あすは さんの感想・評価
4.3
物語 : 4.5
作画 : 4.0
声優 : 4.0
音楽 : 4.5
キャラ : 4.5
状態:観終わった
神話的な世界と物語
今期の一番の人気作品になってしまった感のある「けものフレンズ」です。
正直、どうしてここまではやったか、よく分かりませんね(^^;
個人的にはスナネコが大のお気に入りなので、大好きなんですけど(^^;
どうやら大きな破滅の後に残った、人型になった動物たちのお話しで、打ち捨てられたパークの施設などが散らばり、管理するロボットらしきものが残って整備を続けています。
こういう雰囲気の話は大好きなので、まずここに惹かれました。SFでは遠い未来のこういう話は割とよくあって、そういうのは大好物なのです。基本的には、「破滅後の牧歌的な未来」ものの設定に完全にのっかった作品です。さらに、その世界を表現するのに最も適した「旅もの」の定型もそなえています。
チープな感じのCGですが、設定、物語はよく練られた感じだし、個性豊かなフレンズたちの魅力(その個性もその動物の習性などがうまく織り込まれていて理由のある個性です)、謎を小出しにして興味を続かせるうまさもあり。
ネット上で、これは「人形劇だ」という感想を見て、なるほど!と得心がいきました。CGのちょっとぎくしゃくした動きが、NHKなどで昔よくやっていた人形劇っぽいのですね(三国志とか見てましたっけ)。
もしかしたら、きれいに動かせるだけの予算がなかったので苦し紛れにとか、そういう落ちかもしれませんが、これが独特の雰囲気を作っています。
激しいアクションもそんなに必要ないし、お話し自体がよく出来ているので、アニメーションそのものよりむしろ話の筋に興味を向かせるのに、一役かったといえるかもしれません。
ただ、このCGだと、映像に「慣れる」までちょっと時間がかかるかもしれませんね。
あまり感情を込めない声優の演技も、うまい演出だったと思います。あまり自分の生活以外の深い知識などないだろう動物ですから、そういう演技がすごく「らしく」聞こえます。

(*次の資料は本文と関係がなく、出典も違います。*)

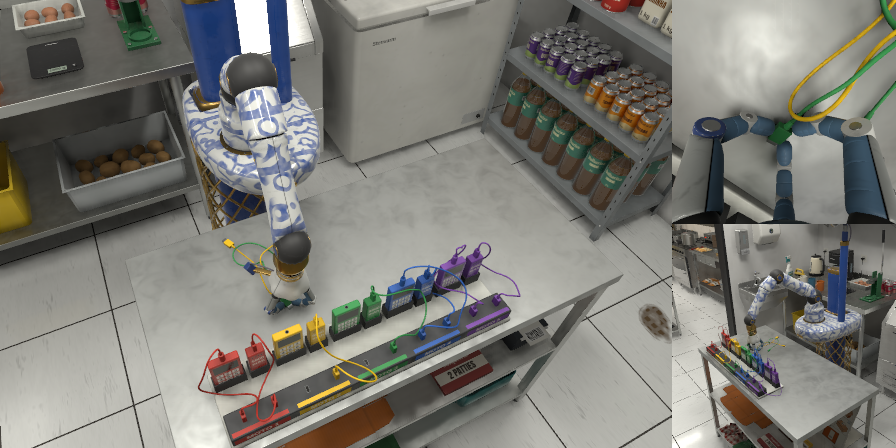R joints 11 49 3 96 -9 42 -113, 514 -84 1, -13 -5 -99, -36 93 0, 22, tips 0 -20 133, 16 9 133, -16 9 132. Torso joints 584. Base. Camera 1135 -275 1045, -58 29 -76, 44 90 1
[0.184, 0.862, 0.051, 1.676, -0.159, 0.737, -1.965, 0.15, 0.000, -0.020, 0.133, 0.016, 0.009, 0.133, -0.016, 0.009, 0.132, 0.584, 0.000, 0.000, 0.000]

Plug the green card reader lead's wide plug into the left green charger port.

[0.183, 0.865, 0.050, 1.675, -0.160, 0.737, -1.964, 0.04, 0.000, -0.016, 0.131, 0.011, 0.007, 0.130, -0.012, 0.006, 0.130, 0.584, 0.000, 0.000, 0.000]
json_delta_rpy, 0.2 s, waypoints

感情のないものが段々感情を覚えていって…という卑怯なw王道パターンです(スタートレックのセブンオブナインとかが代表かな)。だから、最終話付近になって、感情をはっきり見せるようになってきたサーバルちゃんに、とても心動かされます。(ところで、サーバルちゃんがミライさんを見て涙を流した理由は、結局最後まで明かされませんでしたね。一度記憶を失ったけれど、何となく心の奥底には残っている、とかでしょうか)
このように、さまざまな定型に沿って魅力的なキャラを描いた、もう一度最初から見直したくなるような、すばらしい作品だったと思います。
(「定型に沿っ」たというのは、全然悪いことではなく、むしろいい作品に必須の常道だと思います。遠い昔から今に残る神話に、すでにほとんどの定型が含まれている。つまり、「けものフレンズ」は新たな神話的世界といえるかも)
OPもいいのですが、特にEDは今期一番だったと思います。
思わず、EDの収録されたミニアルバムを買ってしまいました(他の曲もよかったよ)。
EDの廃遊園地の映像もよかったなあ(廃墟大好き)。